By Vikram Barhat | April 9, 2010 | Last updated on April 9, 2010
2 min read

There are a slew of fresh changes coming to the insider reporting and early warning regime, including acceleration of filing deadline, extending the concept of deemed beneficial ownership and reporting for derivatives.

The final version of National Instrument 55-104 Insider Reporting Requirements and Exemptions (NI 55-104) comes into effect on April 30, 2010.

At a recent seminar, these changes and their implications were detailed by David Surat, counsel with the securities and capital markets group in the Toronto office of Borden Ladner Gervais LLP.

The change that has generated the most attention is the filing deadline, which will be shortened from 10 calendar days to 5 calendar days, when it comes into effect on October 30, 2010. This is seen as the biggest change, hence the additional six-month transition period.

“The five-day reporting period reflects a perception that the longer reporting window tends to detract from the purposes of insider reporting, which is to deter insider trading and to increase market efficiency by disclosing what insiders were doing,” says Surat.

He says there are consequences to late filing. “Late filing or non-filing of insider reports can become an issue for the reporting issuer when they are dealing with the securities commission,” he says. “There is always the potential for enforcement action if you’re a habitual late filer.”

The other major change is the introduction of the concept of a reporting insider. The intention of this concept is to limit insider reporting to a core group of insiders. The insiders market really wants to know about.

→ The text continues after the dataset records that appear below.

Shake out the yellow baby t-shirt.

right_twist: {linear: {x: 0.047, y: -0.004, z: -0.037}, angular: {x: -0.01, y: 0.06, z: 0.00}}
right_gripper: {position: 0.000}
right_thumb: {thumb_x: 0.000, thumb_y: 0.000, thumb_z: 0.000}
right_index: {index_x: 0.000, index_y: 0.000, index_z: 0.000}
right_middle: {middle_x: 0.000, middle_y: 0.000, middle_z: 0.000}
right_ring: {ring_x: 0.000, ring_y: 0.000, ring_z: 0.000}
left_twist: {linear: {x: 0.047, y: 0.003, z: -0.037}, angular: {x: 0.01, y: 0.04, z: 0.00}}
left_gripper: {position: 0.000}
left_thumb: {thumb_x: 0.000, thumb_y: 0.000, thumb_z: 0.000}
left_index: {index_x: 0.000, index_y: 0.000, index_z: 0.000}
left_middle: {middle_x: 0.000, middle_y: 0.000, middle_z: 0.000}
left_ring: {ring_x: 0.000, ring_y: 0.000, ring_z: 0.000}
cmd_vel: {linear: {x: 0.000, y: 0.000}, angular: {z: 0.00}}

“By reducing the number of filers it both improves the relevancy of filing and to eliminate occasional users,” says Surat.

Another significant change in NI 55-104 is the introduction of the concept of significant shareholder based on post-conversion beneficial ownership. “The new rule will also include shareholders who hold either directly 10% securities holding 10% of the votes or have securities convertible or may be acquired within 60 days that would put them over the 10% threshold,” says Surat. This is potentially expanding the class of people who may be considered to be reporting insider, he says.

NI 55-104’s reporting requirements clearly state that reporting insiders are expected to disclose all dealings that affect their interests in the reporting issuer. Comments published with NI 55-104 suggest that the CSA expects all transactions to be reported, including cash-settled and physically-settled instruments.

The new rule preserves the existing exemption from direct reporting by certain insiders with respect to securities acquired and disposed of under automatic securities purchase programmes.

The new condition added to the insider reporting exemption “requires an eligible institutional investor to disclose in its early warning report its holdings under related financial instrument, which will include derivatives and the material terms of that instrument.”